Dans l’approche classique des procédés, la microstructure est appréhendée comme la conséquence des conditions de mise en œuvre, des contraintes mécaniques (vitesses de déformation de cisaillement et/ou d’élongation, champs de contraintes et de pression, …) et thermiques (gradient de température, vitesses de chauffe/refroidissement, …) subies par le matériau pendant la mise en œuvre. Il est significatif de remarquer qu’on parle souvent de « microstructure induite (sous entendue par le procédé) », terminologie qui traduit bien le fait que la microstructure est « subie ». En définitive, la démarche de recherche développée depuis des décennies peut se résumer de la façon suivante :

- Identification des paramètres procédés influant sur la microstructure, - Etude de la modification de la microstructure selon certaines directions, - Etude de l’effet sur les propriétés finales.
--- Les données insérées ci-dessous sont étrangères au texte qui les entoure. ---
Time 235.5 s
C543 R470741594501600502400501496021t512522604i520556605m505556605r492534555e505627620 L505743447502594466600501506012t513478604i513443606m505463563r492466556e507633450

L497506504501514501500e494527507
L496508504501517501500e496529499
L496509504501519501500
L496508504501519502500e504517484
L’objectif in fine de ces travaux de recherche consiste à optimiser les conditions du procédé en vue d’obtenir une microstructure offrant de meilleures propriétés finales. Toutefois, il est souvent constaté que la marge de progrès obtenue sur les propriétés finales est souvent limitée. Ceci s’explique essentiellement par le fait que la marge de manœuvre sur les paramètres du procédé n’est pas grande et donc l’effet sur la microstructure est faible.

C’est la raison pour laquelle, comme le soulignent certains auteurs [156, 157], une tendance relativement récente dans le domaine de la mise en œuvre est de mettre au point des outils ou des procédés novateurs qui permettent de contrôler au mieux la structuration de la microstructure à toutes les échelles. Ces procédés, dénommés par les auteurs « procédés de structuration », se caractérisent généralement par l’application d’un champ externe (de cisaillement, d’étirage, d’ultrason, électronique, magnétique) pour contrôler, autant que faire se peut, la structure à toutes les échelles.